XRP has faced a significant decline in recent weeks, prompting growing concerns among holders regarding Ripple’s potential need to liquidate more of its XRP reserves to sustain operations. This anxiety has intensified as discussions about Ripple’s evolving business model come into focus, particularly concerning the introduction of its RLUSD stablecoin.
On the social media platform X, Ripple’s Chief Technology Officer, David Schwartz, intervened in a discussion about whether the current dip in XRP’s price might compel the company to sell off additional tokens. One user suggested that Ripple could gradually pivot its focus away from XRP, arguing that since RLUSD is directly linked to fiat reserves, it may make Ripple less dependent on the volatile price of XRP. This line of reasoning insinuated that the company could be more inclined to lean on its stablecoin during tumultuous market conditions, possibly detracting from the support it provides to XRP.

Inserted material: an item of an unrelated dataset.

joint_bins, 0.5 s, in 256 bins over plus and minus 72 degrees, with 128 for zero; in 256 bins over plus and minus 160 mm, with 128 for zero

Schwartz countered this perspective firmly, asserting that the notion that declining prices would necessitate further XRP sales is flawed. He clarified that Ripple’s diversified revenue model now enables the company to operate independently of prevailing market conditions. This shift toward generating revenue through varied channels reduces the likelihood that Ripple would find itself in a position where it needs to sell XRP to keep its operations afloat.

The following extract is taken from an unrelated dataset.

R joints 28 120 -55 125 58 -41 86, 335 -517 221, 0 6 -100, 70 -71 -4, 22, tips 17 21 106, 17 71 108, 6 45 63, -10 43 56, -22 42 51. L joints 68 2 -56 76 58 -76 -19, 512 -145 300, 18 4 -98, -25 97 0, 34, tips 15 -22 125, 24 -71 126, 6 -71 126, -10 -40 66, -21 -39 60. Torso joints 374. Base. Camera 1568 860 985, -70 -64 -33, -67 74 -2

The underlying tension regarding potential XRP sales can largely be traced back to Ripple’s historical business framework. The company has traditionally generated a significant proportion of its income through controlled XRP sales, although it also provides enterprise solutions, such as cross-border payment services via RippleNet. However, past reports have indicated that the income from these software licensing fees and enterprise offerings has been modest in comparison to revenues from XRP sales. Consequently, there have been apprehensions that substantial selling during market downturns could further depress XRP’s price.
An integral aspect of Ripple’s token management involves its escrow program, which systematically releases 1 billion XRP tokens monthly. This structure was established to ensure predictability in XRP’s circulating supply and to prevent large, unexpected influxes into the market. Typically, Ripple returns the majority of the unlocked XRP—between 70% and 80%—back into escrow each month, allowing only a small fraction to be used for operational needs. This mechanism is designed to mitigate Ripple’s potential influence on market liquidity at any single time.
Despite its reliance on XRP sales, it is critical for Ripple to explore additional income streams. Schwartz’s comments imply that the company is situated in a way that doesn’t necessitate frequent dumping of XRP, even as the token navigates near lower price ranges. This reevaluation of revenue channels could be pivotal for Ripple as it seeks to sustain its operations and maintain its market position.